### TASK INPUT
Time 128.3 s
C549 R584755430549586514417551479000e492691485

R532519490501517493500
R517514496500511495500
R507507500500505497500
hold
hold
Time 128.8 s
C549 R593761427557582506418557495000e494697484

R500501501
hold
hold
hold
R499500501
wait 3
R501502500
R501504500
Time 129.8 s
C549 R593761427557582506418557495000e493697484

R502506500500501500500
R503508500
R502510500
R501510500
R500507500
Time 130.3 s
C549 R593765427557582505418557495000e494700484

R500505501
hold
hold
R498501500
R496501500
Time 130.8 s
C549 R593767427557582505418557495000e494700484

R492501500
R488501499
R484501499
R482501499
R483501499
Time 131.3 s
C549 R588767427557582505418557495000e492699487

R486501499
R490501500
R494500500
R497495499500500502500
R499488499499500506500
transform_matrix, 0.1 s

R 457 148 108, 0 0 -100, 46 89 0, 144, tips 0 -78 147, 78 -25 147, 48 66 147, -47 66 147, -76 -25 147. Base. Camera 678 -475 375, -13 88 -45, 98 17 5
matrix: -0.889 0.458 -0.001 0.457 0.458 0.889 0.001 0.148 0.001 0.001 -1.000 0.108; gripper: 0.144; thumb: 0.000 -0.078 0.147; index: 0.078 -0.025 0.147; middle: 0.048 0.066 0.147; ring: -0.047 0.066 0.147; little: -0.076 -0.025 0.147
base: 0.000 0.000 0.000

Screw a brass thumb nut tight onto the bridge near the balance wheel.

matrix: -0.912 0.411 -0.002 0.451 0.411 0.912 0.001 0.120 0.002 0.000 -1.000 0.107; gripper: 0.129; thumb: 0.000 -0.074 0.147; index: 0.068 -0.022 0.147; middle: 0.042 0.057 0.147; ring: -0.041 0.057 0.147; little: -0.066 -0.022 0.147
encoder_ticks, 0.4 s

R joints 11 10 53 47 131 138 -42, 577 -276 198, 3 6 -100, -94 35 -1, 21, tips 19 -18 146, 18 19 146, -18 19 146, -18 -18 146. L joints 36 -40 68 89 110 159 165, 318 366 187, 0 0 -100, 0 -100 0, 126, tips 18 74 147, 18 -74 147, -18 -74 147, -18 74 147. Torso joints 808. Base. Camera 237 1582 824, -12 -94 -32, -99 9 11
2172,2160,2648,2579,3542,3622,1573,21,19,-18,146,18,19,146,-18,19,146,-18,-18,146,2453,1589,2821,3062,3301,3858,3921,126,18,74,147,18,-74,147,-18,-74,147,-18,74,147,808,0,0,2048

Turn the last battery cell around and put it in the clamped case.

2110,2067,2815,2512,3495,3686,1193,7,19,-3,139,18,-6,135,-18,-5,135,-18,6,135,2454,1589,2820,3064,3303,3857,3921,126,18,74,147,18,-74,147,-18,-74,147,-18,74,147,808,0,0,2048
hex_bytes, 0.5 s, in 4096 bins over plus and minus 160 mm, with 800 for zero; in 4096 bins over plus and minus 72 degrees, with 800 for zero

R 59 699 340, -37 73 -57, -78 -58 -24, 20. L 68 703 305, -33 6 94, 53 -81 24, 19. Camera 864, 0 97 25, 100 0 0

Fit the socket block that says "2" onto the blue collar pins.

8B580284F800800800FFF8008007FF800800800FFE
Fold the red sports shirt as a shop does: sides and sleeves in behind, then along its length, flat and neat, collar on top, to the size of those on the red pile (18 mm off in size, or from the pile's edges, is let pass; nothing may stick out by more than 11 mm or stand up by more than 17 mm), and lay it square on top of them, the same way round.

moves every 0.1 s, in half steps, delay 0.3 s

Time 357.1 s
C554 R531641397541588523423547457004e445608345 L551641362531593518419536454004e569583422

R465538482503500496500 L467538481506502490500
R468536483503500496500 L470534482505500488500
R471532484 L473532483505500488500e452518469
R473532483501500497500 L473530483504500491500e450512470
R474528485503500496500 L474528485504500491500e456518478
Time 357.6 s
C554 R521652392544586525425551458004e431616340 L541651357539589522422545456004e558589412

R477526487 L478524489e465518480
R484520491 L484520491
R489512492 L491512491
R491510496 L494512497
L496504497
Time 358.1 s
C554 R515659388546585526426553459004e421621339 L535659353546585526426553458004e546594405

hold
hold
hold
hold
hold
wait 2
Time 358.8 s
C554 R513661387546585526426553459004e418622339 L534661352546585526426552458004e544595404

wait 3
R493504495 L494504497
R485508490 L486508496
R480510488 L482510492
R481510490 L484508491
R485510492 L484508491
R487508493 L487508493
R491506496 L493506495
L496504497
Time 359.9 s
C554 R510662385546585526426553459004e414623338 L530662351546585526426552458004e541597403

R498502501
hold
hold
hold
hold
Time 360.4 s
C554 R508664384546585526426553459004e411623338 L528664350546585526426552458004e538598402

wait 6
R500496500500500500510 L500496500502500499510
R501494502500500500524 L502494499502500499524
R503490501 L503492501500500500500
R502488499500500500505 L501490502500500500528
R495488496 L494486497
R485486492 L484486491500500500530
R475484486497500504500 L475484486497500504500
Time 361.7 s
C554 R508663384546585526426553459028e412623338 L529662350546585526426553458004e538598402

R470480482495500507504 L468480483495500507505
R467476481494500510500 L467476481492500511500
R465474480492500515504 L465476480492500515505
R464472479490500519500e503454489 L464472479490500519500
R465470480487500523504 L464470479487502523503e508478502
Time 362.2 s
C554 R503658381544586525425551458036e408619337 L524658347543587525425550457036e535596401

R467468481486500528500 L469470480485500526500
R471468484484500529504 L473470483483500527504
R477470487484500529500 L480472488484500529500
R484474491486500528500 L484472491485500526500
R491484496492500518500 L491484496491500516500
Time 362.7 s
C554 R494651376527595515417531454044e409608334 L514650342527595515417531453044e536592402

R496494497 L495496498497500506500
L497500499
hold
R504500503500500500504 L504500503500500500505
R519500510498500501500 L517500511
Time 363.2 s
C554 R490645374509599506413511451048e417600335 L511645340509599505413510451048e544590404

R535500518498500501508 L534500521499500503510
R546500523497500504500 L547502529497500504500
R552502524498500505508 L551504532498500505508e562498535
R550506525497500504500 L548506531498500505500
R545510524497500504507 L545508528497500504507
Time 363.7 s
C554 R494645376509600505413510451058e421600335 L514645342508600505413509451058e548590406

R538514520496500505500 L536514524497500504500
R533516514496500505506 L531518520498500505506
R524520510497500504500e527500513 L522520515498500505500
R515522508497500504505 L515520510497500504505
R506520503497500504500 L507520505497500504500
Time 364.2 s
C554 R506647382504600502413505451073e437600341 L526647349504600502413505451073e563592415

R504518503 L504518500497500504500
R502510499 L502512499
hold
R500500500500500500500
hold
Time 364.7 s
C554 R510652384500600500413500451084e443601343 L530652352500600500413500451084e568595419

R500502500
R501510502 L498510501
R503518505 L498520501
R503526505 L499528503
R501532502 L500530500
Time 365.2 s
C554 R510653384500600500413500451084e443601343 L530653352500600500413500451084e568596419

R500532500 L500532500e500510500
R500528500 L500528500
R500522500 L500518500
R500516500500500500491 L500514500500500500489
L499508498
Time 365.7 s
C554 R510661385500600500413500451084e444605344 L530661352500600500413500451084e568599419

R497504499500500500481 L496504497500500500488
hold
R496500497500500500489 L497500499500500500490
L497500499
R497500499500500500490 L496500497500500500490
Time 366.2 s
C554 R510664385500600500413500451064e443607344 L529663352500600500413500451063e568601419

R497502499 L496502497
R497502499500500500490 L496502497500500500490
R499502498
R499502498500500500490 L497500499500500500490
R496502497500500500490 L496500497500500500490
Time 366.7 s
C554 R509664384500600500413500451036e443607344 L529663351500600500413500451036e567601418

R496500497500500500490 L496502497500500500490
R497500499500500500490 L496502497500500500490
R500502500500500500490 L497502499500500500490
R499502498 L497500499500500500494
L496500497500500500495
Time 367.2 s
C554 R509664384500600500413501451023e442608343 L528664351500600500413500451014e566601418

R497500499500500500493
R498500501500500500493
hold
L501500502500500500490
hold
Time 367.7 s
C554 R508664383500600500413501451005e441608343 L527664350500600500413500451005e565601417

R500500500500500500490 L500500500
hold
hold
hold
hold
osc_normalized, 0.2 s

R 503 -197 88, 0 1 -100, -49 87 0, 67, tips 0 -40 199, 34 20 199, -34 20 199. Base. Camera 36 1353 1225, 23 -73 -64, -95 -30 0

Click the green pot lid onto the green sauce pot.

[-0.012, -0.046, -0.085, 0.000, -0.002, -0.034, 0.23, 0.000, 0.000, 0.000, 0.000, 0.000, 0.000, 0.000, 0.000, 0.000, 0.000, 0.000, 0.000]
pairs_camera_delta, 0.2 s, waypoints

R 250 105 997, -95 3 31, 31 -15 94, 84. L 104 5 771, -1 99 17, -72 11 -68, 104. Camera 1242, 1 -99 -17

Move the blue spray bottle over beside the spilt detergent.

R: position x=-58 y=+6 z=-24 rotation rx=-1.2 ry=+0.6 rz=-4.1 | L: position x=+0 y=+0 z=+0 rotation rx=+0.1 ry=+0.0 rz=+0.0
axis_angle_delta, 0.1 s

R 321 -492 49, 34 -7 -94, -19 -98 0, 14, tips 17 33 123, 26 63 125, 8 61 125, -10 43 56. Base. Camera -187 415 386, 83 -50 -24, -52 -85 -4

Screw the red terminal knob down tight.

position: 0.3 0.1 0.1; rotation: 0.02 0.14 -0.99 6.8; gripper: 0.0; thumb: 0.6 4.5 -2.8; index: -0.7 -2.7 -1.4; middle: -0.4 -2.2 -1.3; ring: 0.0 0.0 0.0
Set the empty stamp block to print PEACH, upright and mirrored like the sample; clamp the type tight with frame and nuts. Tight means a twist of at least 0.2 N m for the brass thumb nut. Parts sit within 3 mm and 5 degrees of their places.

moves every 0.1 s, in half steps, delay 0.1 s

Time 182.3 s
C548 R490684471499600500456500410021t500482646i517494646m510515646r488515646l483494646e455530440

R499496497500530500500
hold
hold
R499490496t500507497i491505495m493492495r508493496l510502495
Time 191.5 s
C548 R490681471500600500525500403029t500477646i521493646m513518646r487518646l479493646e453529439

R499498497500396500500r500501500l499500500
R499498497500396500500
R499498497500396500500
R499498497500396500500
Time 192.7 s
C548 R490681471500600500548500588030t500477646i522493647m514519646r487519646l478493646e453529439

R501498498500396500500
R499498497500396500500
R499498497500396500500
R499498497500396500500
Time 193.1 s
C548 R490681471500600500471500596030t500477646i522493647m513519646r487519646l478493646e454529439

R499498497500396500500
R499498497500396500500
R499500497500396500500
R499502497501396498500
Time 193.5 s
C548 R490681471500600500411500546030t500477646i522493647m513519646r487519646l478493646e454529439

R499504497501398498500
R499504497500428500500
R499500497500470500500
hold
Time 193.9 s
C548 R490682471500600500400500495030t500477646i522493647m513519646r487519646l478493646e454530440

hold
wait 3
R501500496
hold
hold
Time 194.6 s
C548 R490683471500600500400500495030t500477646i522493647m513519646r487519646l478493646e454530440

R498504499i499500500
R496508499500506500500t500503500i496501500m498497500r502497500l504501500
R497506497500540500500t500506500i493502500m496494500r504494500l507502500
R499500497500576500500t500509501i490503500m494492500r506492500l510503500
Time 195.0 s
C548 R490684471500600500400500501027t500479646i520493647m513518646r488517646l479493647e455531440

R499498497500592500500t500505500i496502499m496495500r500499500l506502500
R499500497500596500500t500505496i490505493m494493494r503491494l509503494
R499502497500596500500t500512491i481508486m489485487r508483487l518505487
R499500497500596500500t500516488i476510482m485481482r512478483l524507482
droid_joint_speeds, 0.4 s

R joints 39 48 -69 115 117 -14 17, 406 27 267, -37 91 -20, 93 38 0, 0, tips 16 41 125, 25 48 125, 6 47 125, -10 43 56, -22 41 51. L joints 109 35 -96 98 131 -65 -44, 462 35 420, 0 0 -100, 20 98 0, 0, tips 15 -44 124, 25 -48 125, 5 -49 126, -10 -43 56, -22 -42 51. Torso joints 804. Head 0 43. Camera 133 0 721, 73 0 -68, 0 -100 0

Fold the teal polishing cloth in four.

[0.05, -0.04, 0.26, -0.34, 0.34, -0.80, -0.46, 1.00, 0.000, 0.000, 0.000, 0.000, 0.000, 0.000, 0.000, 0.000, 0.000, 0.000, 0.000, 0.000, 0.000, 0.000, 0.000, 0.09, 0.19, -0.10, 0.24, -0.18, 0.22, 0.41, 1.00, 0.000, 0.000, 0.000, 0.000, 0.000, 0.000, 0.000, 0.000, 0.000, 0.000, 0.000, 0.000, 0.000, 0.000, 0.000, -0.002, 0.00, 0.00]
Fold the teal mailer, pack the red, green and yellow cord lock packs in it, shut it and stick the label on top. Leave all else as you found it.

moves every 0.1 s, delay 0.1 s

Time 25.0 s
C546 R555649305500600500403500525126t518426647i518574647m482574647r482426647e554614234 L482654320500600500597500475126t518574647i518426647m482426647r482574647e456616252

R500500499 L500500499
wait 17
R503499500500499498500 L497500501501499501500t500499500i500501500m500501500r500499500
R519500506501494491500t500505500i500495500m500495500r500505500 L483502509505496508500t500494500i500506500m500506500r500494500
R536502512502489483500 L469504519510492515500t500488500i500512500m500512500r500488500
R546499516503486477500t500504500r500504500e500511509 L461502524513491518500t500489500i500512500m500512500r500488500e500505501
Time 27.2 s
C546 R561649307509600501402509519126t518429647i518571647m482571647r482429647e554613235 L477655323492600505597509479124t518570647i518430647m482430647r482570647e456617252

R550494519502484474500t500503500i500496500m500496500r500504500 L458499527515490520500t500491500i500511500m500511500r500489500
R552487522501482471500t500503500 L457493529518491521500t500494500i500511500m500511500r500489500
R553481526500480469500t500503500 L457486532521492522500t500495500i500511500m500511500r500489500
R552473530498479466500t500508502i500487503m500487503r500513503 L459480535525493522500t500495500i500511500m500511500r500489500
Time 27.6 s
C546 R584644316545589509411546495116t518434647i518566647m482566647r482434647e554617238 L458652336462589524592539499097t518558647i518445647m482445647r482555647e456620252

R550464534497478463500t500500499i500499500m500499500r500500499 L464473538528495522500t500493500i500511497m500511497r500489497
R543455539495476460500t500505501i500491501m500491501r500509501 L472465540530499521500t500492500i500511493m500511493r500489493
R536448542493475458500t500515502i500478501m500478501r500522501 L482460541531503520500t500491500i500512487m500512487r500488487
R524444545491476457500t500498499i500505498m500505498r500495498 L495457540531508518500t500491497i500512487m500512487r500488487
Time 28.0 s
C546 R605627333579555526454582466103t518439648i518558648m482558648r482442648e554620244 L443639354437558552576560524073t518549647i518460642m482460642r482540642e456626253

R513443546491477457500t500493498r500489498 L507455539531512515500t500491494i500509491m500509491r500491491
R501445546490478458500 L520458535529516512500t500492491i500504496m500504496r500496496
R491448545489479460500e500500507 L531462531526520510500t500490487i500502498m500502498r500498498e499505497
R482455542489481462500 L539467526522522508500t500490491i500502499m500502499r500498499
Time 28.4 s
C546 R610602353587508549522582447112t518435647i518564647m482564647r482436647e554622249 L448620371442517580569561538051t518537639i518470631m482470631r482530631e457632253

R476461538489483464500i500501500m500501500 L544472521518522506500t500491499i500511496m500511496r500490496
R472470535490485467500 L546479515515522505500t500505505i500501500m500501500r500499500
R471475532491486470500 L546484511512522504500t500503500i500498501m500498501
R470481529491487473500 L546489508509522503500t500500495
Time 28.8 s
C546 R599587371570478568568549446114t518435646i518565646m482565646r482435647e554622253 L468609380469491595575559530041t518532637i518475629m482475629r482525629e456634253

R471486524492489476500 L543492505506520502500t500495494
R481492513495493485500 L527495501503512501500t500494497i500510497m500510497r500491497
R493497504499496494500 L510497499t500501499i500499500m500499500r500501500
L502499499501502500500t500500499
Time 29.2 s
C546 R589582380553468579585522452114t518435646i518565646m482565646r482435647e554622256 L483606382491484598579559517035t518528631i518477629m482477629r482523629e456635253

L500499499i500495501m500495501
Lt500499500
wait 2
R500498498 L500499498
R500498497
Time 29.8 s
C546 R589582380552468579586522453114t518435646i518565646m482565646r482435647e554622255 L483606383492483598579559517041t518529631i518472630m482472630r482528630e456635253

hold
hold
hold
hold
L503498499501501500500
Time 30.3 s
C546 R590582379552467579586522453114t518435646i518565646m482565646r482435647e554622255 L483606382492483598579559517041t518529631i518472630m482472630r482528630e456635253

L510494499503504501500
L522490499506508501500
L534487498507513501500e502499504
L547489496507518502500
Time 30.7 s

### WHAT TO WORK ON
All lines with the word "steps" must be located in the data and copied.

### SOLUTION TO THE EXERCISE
moves every 0.1 s, in half steps, delay 0.3 s
moves every 0.1 s, in half steps, delay 0.1 s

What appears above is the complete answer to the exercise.